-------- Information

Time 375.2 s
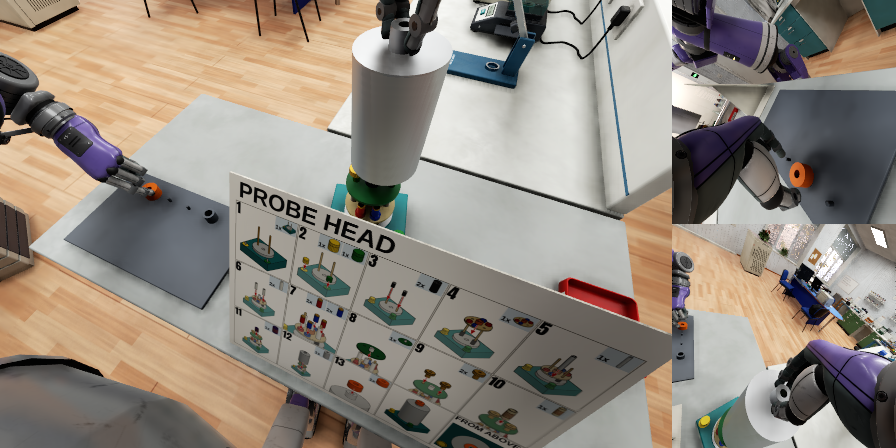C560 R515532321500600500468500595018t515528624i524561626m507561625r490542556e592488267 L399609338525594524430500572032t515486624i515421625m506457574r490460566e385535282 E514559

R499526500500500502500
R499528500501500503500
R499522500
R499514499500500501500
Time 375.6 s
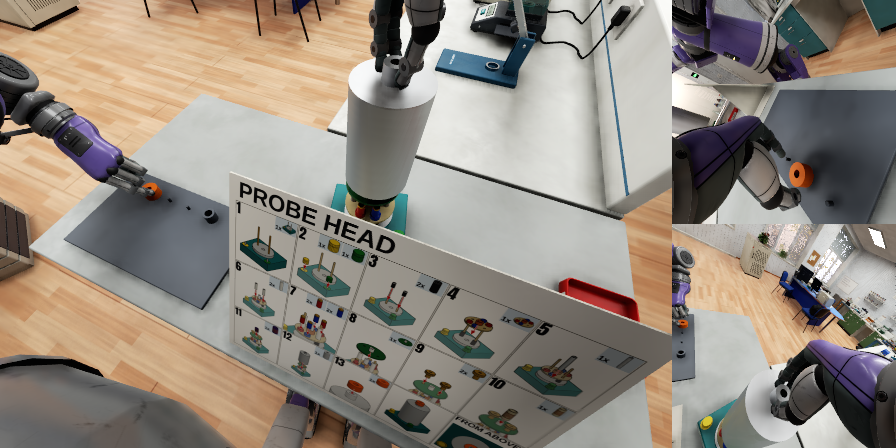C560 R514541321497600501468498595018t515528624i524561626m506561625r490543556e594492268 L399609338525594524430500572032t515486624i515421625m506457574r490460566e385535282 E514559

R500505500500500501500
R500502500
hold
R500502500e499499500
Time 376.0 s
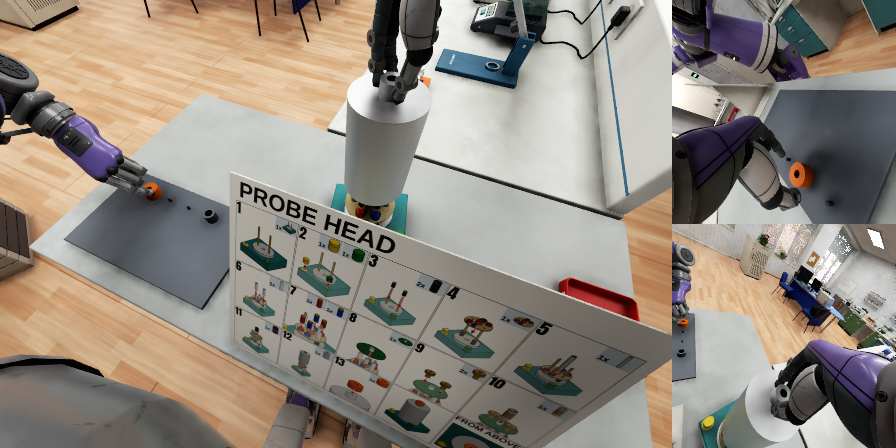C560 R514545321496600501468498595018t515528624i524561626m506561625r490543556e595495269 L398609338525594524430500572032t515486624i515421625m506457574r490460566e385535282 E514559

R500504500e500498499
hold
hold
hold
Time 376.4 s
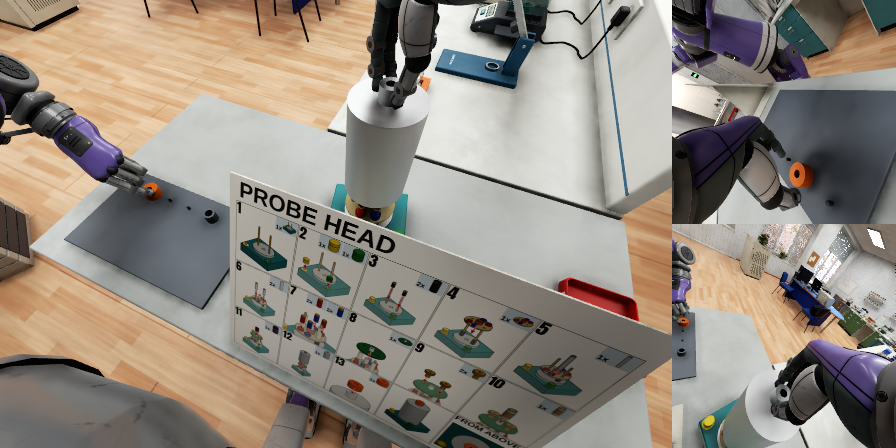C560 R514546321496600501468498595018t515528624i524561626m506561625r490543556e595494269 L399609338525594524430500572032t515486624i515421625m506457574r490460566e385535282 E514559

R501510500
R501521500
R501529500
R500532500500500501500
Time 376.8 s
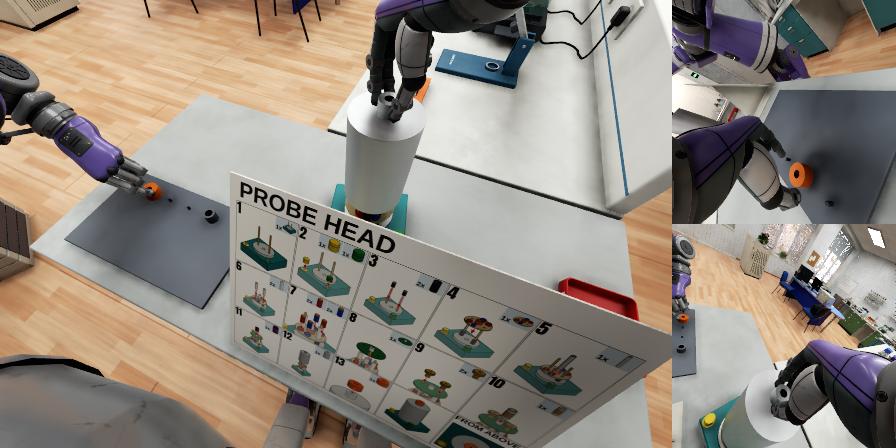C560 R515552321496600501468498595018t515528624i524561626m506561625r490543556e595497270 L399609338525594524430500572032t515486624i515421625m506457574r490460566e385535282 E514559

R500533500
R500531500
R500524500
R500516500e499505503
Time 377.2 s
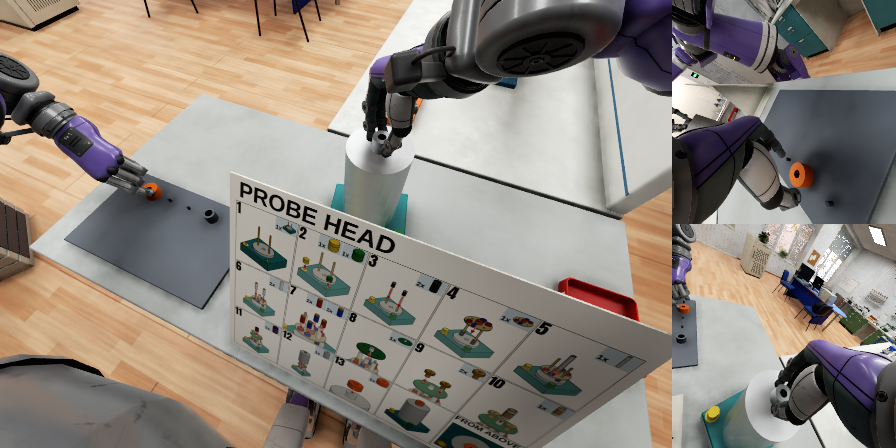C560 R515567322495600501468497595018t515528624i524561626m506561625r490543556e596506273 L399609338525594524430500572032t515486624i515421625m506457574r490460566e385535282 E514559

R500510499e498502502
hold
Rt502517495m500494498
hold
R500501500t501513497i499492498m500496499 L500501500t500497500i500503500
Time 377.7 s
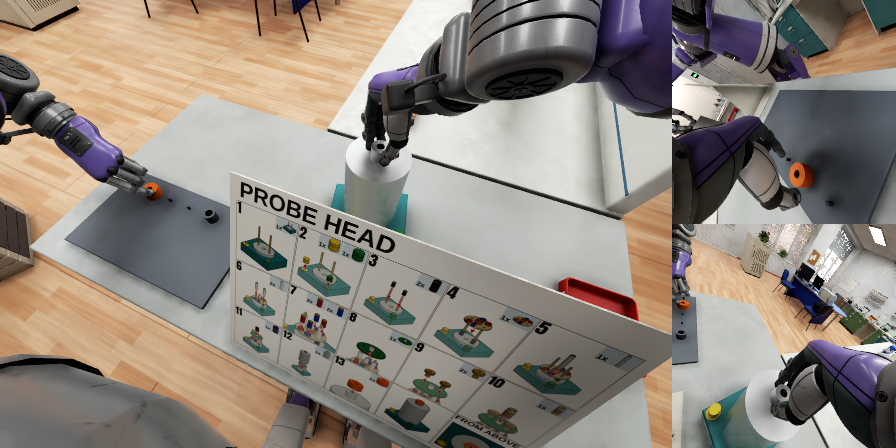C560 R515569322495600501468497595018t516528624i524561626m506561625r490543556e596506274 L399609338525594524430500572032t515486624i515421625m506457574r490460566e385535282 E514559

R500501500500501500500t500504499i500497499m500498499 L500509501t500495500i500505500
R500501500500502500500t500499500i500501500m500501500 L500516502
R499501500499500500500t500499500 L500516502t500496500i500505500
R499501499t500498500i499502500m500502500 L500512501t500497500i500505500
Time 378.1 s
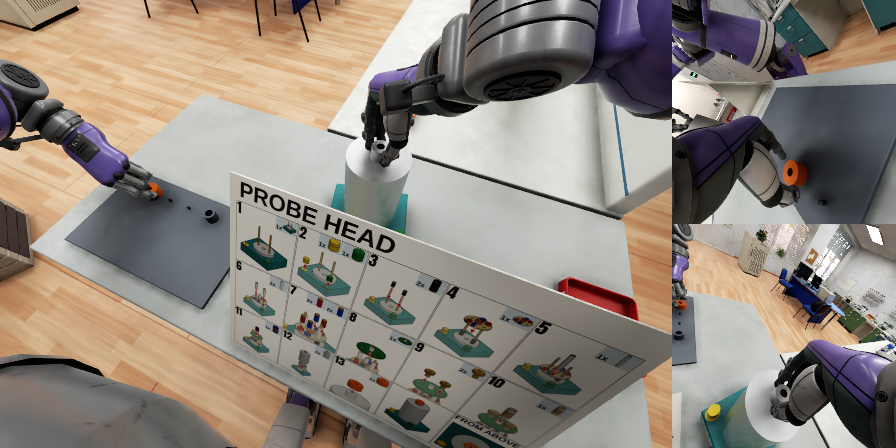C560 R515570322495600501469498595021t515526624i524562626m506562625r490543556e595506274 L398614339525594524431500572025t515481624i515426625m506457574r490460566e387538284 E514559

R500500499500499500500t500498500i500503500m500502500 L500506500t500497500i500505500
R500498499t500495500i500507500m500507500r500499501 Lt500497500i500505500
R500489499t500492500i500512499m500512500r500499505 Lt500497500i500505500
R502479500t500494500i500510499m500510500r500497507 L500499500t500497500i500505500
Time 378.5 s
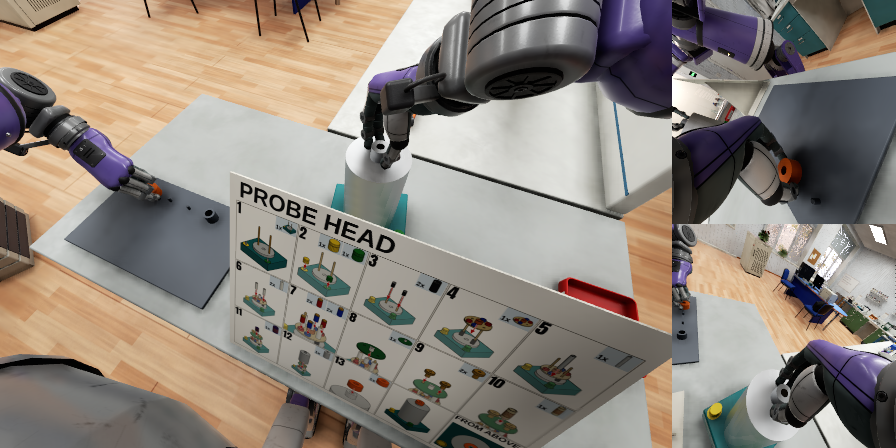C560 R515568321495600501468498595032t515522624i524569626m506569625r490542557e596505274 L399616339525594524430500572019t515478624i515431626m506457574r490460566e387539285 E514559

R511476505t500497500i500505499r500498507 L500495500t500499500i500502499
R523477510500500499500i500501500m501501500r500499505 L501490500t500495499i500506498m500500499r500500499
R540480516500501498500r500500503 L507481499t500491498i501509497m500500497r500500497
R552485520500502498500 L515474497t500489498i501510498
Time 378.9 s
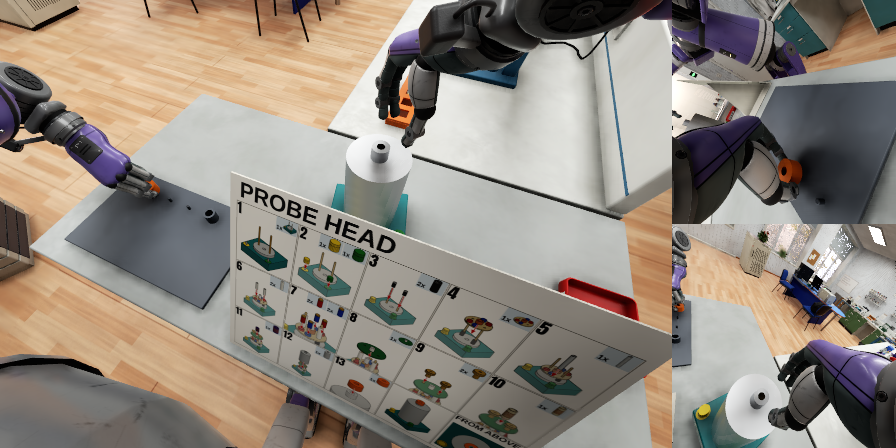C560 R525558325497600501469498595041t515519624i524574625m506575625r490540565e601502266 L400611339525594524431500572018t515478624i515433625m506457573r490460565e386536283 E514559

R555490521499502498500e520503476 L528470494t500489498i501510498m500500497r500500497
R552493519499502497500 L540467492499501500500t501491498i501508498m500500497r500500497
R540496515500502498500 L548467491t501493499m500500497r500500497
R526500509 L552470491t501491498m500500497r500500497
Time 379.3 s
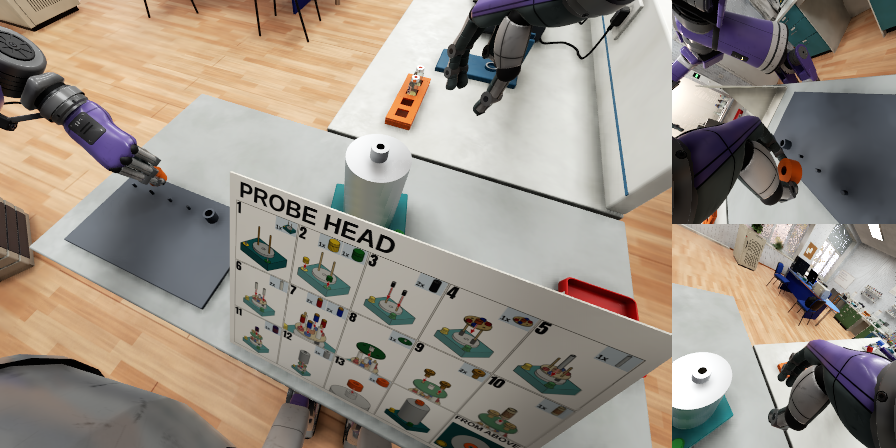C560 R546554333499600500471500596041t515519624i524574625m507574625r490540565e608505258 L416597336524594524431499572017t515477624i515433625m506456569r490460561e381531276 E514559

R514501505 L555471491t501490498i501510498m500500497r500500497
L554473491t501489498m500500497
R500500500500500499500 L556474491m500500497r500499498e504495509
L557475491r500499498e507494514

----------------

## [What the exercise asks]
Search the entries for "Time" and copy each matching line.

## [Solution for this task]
Time 375.2 s
Time 375.6 s
Time 376.0 s
Time 376.4 s
Time 376.8 s
Time 377.2 s
Time 377.7 s
Time 378.1 s
Time 378.5 s
Time 378.9 s
Time 379.3 s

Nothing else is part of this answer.